Wax lips or teeth, candy necklaces, wax pencils or bottles with disgusting “juice” inside, 3 kinds of candy cigarettes (chocolate with foil wrapper, hard candy with painted pink tip, and, the best choice, bubble gum wrapped in paper just like a cigarette. If you blew into it hard enough sometimes sugar would come out and look like smoke), shoestring licorice, regular twisted licorice in chocolate, cherry, and UGH licorice flavors, boxes of unbelievably salty pumpkin seeds, candy pills (smarties), jaw breakers…they had it all. And we ate it all. As often as we were lucky enough to have a coin to our name.

My husband, in the supreme one-upmanship ever, should write his own post. His father and uncle ran the family business: Somerset Candy Company, a wholesale candy/tobacco/paper goods distributorship. He could (and did) have candy all the time…and baseball cards, novelty cards, toy cars and planes, all the stuff of youth (most of which is still in our attic earmarked “for eBay”).

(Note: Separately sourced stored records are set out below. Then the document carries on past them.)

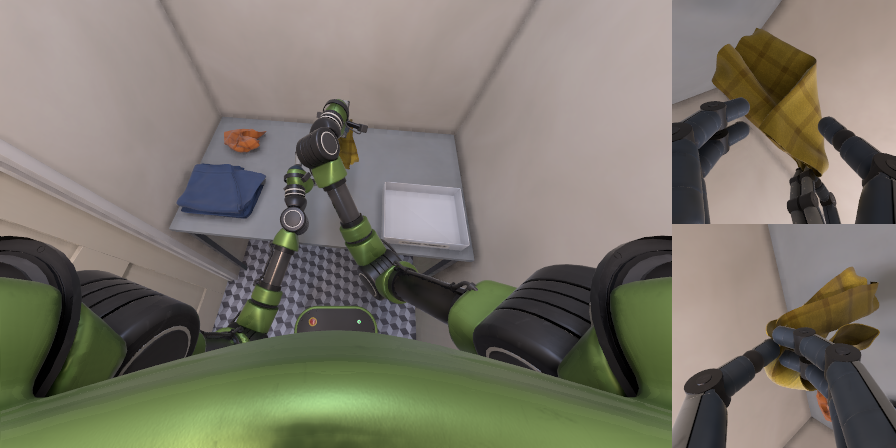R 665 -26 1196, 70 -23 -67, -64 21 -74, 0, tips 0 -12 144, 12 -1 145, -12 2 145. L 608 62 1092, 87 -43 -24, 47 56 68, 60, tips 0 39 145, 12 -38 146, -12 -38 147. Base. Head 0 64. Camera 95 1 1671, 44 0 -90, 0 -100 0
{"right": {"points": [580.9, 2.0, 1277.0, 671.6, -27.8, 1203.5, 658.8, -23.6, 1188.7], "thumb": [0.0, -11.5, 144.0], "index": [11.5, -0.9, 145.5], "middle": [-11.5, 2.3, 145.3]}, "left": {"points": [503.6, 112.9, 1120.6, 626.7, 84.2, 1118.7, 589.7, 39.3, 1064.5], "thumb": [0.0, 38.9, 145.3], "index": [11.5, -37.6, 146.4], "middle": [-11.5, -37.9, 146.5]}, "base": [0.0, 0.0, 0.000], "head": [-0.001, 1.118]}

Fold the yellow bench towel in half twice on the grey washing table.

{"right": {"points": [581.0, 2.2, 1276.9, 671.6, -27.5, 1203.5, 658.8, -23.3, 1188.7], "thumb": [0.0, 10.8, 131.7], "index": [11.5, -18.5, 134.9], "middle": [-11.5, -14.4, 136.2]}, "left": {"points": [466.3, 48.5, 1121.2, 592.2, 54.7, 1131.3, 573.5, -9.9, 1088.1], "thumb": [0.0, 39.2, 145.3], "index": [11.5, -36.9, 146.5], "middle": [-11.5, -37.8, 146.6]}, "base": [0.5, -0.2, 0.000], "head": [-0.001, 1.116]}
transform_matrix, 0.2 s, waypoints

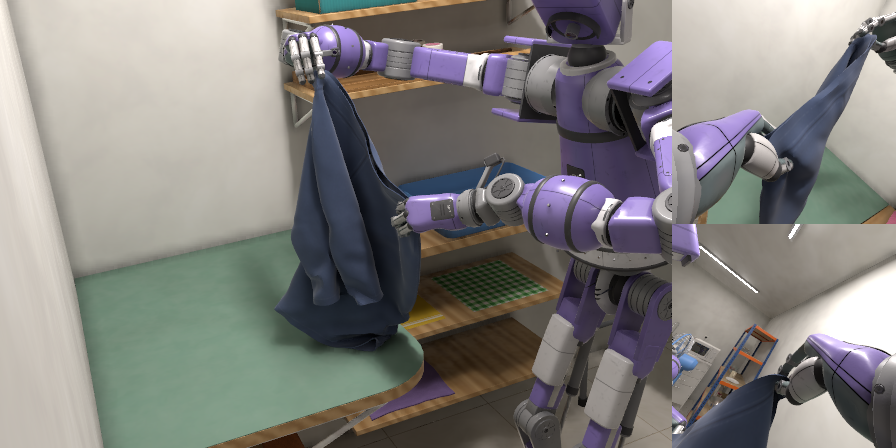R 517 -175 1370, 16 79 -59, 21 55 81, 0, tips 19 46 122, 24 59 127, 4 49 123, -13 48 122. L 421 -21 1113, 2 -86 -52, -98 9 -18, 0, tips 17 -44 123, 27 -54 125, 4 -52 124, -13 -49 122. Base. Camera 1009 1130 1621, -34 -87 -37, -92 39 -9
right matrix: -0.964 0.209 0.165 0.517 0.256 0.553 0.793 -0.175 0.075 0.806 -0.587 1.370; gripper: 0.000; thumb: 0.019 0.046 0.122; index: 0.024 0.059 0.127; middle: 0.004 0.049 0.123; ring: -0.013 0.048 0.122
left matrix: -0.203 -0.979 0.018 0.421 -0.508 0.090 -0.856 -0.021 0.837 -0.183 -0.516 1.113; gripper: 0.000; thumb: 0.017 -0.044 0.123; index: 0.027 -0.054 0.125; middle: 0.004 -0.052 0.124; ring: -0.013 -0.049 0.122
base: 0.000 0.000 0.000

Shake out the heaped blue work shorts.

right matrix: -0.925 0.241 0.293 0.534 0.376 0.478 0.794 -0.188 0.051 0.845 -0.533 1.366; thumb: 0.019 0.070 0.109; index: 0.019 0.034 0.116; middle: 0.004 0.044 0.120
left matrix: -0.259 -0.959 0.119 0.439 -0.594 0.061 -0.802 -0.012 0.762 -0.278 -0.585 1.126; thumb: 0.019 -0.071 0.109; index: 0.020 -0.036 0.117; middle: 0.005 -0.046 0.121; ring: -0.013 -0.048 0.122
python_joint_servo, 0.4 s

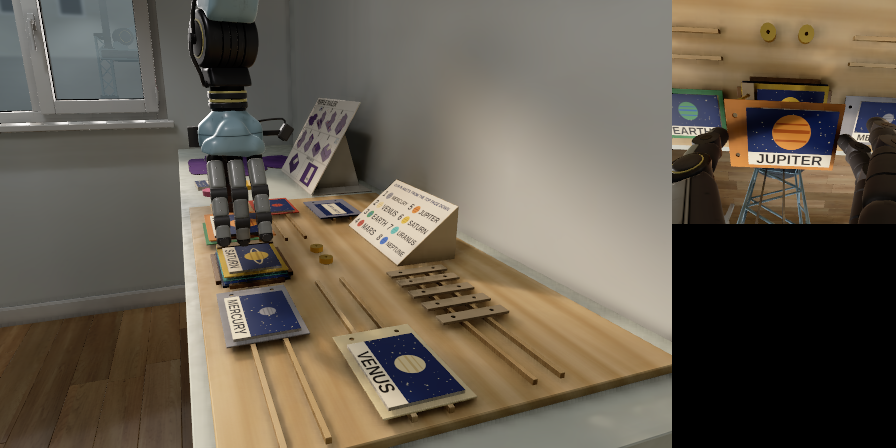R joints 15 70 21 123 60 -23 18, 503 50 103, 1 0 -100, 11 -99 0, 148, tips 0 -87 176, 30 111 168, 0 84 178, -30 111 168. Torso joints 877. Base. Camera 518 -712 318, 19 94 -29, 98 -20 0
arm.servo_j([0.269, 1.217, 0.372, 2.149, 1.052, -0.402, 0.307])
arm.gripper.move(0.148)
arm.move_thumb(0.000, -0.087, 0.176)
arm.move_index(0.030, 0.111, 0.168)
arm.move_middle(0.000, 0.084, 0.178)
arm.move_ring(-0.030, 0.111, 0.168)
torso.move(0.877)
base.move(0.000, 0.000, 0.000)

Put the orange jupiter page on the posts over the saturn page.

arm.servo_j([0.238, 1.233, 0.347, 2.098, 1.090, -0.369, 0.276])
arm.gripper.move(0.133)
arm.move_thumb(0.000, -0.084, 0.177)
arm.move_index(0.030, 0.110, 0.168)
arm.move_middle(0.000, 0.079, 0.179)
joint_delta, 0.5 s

But I digress. Lindow’s was our little Mecca. I’ve seen specials on Food Network about the resurgence in penny candy as boomers try to recapture their childhood. No doubt you remember your favorites. If you crave a fix, a popular regional landmark, Baldinger’s, still sells it. But sadly, Lindow’s and so many “little stores” are long gone. Just a sweet — really sweet — memory. Oh, and when the Lindows retired, the little store was converted into — get this — a dentist office. How sweet is that!?

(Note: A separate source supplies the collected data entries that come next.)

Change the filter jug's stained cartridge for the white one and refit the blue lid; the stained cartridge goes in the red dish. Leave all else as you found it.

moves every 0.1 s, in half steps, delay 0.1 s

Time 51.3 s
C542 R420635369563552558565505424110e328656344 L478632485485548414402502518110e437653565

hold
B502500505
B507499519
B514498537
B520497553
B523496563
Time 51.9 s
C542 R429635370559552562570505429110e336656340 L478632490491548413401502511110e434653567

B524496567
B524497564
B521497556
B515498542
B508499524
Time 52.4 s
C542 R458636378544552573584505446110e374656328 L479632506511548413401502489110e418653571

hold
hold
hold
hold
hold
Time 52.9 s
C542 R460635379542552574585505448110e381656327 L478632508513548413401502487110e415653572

Once in a young lifetime one should be allowed to have
as much sweetness as one can possibly want and hold. 
                                                                   ~ Judith Olney


  1. CUTEBLOG NAME said,

    Wednesday, November 7, 2007 at 12:12 pm

    What about the prices? A “Banana Flip” or “Suzie Q” for 12 cents, a double popcicle for 6 cents, which was ALWAYS broken down the middle though not always shared.(I hated when they did’nt break right.) Can you imagine not even rounding to the nearest nickle let alone quarter or dollar. I remember while staying at a friends’ house his mother actually GAVE us money to go down and get a pop. When I had it I could’nt believe it, my own bottle of pop(16 ouncer no less) And the best part was that when we finished drinking it,(The last quarter of it being flat and in retrospect sickeningly sweet due to nursing it) we got to walk back down for the 2 cent deposit. I think the deposit rule only multiplied the chaos at the candy counter due to the nearness of Bronx Field. You always had your non-ball playing kids there,waiting in the wings to snatch up a bottle. There were definite rules and learned skills. I think Jane Goodall could have concealed a camera crew in the woods and done a special on it.(continued)

  2. CUTEBLOG NAME said,

    Wednesday, November 7, 2007 at 12:26 pm

    You learned that you could’nt just ask anybody “You want your bottle?” Usually just the “older” kids. You had your novices who would run down with one bottle for penny candy whenever they scored, but then there were the professionals who hoarded there take, stashing them under the bleachers or in the weeds till they amassed enough to buy whatever it was they wanted. Usually another pop thereby adding to their wealth.(Ingenius) I remember the first time I was asked while “on deck” “Want your bottle” I waved dismissively and said (Against all instinct) “Go head” (cont)

  3. CUTEBLOG NAME said,

    Wednesday, November 7, 2007 at 12:28 pm

    I guess it was that he considered me one of the “older kids” that broke me. Just another odd rite of passage

  4. WritingbyEar said,

    Wednesday, November 7, 2007 at 3:26 pm

    Thank you! I was younger and unaware of the many other facets of Lindow’s. I did shorten this entry a bit before posting — my first draft had all about buying popsicles & freeze pops and breaking the popsicles in half against the corner of the building (and what a bummer it was when they broke and you either got 2 stick halves or 2 top halves and it ruined the popsicle experience) and all about the Hostess/Lucky Cake phenomenon! (I used to like to let the freeze pops melt and then drink the juice (? god knows why — I think it was just fun to squeeze it out through that plastic sleeve.)